В «Пастухе и пастушке» я стремился совместить символику и самый что ни на есть грубый реализм. Меня некоторые упрекали за образ немца, где, мол, такого видел? Не знаю. Сам, возможно, я видел его во сне, возможно, наяву. Здесь мне важны детали, важна мысль. Этот немец – олицетворение дикости человеческой. Вот если бы я написал его с низким лбом, редкими зубами, тонко поджатыми губами, в каске – уверен, никто бы слова не сказал. Действует привычка к стереотипам. Но мне такой немец неинтересен, такого я уже видел у других писателей и повторять их не хочу.
– Насколько известно, «Пастух и пастушка» далась вам нелегко. Я помню, как вы читали четвертый вариант повести в переделкинском Доме творчества, это было лет шесть назад.
– Четырнадцать лет я носил в себе эту маленькую повесть, несколько лет писал и переписывал. Недавно, после четырех изданий, переписал снова.
– Значит, эта вещь дорога для вас? Чем же?

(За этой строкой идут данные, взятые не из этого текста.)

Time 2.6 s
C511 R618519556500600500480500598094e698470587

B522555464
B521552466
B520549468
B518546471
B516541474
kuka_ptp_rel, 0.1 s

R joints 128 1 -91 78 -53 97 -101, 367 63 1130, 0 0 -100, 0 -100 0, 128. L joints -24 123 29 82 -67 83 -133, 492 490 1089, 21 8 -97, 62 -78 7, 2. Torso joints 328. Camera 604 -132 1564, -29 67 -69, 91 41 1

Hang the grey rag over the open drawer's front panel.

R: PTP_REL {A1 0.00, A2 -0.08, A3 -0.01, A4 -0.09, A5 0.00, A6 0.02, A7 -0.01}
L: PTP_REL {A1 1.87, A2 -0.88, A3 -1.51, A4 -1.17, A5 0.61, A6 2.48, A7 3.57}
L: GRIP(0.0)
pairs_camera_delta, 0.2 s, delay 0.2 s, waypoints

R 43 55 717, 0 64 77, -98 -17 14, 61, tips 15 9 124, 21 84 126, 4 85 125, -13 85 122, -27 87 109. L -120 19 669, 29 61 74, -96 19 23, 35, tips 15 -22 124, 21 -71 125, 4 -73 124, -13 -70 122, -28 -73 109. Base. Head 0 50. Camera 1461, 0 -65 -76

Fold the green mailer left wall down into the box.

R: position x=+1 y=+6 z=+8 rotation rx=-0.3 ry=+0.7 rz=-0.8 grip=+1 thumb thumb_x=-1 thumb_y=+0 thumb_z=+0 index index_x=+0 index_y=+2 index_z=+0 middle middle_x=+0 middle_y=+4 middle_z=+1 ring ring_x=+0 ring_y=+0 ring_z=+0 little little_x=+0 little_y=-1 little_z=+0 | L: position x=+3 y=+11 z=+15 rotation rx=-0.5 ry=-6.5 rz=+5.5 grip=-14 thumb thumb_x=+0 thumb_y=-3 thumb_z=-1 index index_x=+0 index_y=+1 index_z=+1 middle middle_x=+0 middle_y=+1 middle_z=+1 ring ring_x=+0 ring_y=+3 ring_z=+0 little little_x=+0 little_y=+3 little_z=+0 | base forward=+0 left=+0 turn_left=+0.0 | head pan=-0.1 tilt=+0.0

– Мне кажется, в «Пастухе и пастушке» я преодолел сам себя, традицию, самим себе созданную. Понимаете, школа нас приучила к упрощенному пониманию традиций. При нынешнем уровне культуры и образования, я думаю, не так уж трудно изобразить в повествовании деревню, бабушку, как в «Последнем поклоне», что сейчас охотно и в большом количестве делается. Мне же хотелось сказать нечто большее, чем добрым словом вспомнить малую родину. Война – событие грандиозное по своим историческим масштабам, требуются иные подходы, иная выразительность, иное философское наполнение в изображении и осмыслении такого события, и даже смелость в том, чтобы взяться за военную тему, самостоятельно, не эпигонски – эпигону никакой смелости не надо, ему усидчивость требуется. Преодолевая свою традицию в «Пастухе и пастушке», я в то же время возвращался к каким-то очень дорогим традициям отечественной литературы, в частности к толстовской традиции. В кульминационной сцене любви я, помню, написал слово «милая». И задумался. Сколько раз это слово повторяется всуе! И вот, перед тем как добавить к слову «милая» слово «моя», написал целый абзац. Я двадцать лет учился тому, чтобы разделить эти слова, чтобы меж ними написать целый абзац, и наконец рискнул это сделать. Думаю, что и от этого зависит наполнение прозы, ведь не выставишь же между этими словами пустой ряд слов, надо, чтобы читатель не пропустил, не пробежал эти центральные, что ли, в повести строки по диагонали, а прочитал внимательно весь абзац, даже, может быть, задержался на нем.
– Не противоречит ли это тенденции к лаконичному стилю?
– Некоторые теоретики считают, что надо писать как Хемингуэй короткими репликами, короткими фразами. В свое время была даже дискуссия о телеграфном стиле. Я не хочу опровергать ни теории этой, ни тем более практики. Каждый пишет сообразно своим внутренним возможностям и, стало быть, законам. Что же касается философской мысли в прозе, то умение размышлять считалось и считается непременным признаком таланта. Толстой, кажется, говорил, что писатель должен ориентироваться только на самого умного читателя. По письмам, которые я получаю от читателей, можно судить, насколько он поумнел и помудрел. Пишут, например, о «Пастухе и пастушке» и такие тонкости подмечают и понимают, что не только диву даешься, но и бояться начинаешь за свою работу, думаешь о том, чтобы не отстать от читателя, чтобы оказаться достойным его.
– Что вы можете сказать о сегодняшней прозе о войне и каковы ваши планы на этот счет?
– Вы заметили, что реже стали появляться произведения о войне? Особенно объемистые? Трудней стало писать о войне, потому что появились настоящие о ней книги. Думаю, дальше будет еще труднее и сложнее писать о войне. Время, расстояние, память человеческая, истинная память, не подмена ее сочинительством, ответственность перед будущим – вот что, на мой взгляд, заставляет относиться к этой теме с повышенной строгостью. Писатели военного поколения стали старее и мудрее – они есть пока главный и основной критерий в работе следующих за ними писателей, разумеется, опять же талантливых писателей.
По этой же причине роман о войне, написанный мною начерно, лежит в столе, ждет своего времени, то есть когда я наберусь сил, мужества и умения, чтобы одолеть его. А пока я пишу заметки, кусочки, какие-то соображения, чтобы засесть за небольшую, давно выношенную повесть о войне. Есть в замысле и рассказы. Что бы мне хотелось видеть в прозе о войне? Правду! Всю жестокую, но необходимую правду, для того чтобы человечество, узнав ее, было благоразумней.